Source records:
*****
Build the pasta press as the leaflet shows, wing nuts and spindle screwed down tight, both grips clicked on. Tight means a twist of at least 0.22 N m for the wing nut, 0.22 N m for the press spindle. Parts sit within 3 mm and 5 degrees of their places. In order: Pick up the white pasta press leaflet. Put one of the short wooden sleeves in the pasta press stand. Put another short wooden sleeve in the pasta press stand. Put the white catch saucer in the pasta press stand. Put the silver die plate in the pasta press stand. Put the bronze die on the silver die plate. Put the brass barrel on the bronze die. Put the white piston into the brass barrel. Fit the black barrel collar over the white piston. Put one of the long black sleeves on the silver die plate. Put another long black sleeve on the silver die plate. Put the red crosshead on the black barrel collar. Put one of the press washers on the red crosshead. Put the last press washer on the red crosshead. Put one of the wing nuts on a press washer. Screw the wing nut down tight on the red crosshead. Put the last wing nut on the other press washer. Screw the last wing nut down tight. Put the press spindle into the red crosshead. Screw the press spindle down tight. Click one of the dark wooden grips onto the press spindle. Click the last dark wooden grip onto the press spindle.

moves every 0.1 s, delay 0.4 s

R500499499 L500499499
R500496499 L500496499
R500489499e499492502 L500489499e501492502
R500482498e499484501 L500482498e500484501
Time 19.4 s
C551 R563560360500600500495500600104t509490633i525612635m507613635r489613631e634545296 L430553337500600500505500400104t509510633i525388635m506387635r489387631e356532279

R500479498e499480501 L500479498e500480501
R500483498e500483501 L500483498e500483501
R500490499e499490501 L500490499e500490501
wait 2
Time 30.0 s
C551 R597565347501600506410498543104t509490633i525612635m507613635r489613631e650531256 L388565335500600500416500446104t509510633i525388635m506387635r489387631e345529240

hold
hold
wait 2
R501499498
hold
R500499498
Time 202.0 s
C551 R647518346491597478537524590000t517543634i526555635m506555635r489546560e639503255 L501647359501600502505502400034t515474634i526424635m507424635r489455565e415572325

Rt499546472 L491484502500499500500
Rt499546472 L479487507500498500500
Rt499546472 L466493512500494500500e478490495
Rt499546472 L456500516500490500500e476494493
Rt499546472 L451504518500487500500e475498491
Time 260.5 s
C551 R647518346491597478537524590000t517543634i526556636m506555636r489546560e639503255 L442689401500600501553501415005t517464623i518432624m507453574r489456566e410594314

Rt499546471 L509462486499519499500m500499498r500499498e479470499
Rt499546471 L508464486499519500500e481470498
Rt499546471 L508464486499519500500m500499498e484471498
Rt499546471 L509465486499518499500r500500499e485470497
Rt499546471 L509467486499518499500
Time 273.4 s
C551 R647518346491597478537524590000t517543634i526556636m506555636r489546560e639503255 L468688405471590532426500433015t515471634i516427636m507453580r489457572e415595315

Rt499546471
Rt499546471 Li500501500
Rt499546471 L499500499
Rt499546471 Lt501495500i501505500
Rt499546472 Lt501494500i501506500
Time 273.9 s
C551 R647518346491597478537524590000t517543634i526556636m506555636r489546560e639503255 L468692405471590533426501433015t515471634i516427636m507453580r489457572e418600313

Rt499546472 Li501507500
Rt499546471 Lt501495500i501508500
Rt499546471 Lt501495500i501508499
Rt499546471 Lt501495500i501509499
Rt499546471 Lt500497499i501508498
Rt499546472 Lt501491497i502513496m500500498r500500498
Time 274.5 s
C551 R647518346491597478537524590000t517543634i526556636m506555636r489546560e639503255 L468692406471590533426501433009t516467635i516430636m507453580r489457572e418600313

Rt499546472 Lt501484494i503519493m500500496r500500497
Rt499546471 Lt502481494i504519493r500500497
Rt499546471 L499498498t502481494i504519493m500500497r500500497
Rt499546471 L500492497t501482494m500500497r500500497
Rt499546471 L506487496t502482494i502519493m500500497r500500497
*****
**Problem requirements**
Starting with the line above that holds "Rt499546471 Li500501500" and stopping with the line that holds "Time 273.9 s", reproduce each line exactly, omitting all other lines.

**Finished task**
Rt499546471 Li500501500
Rt499546471 L499500499
Rt499546471 Lt501495500i501505500
Rt499546472 Lt501494500i501506500
Time 273.9 s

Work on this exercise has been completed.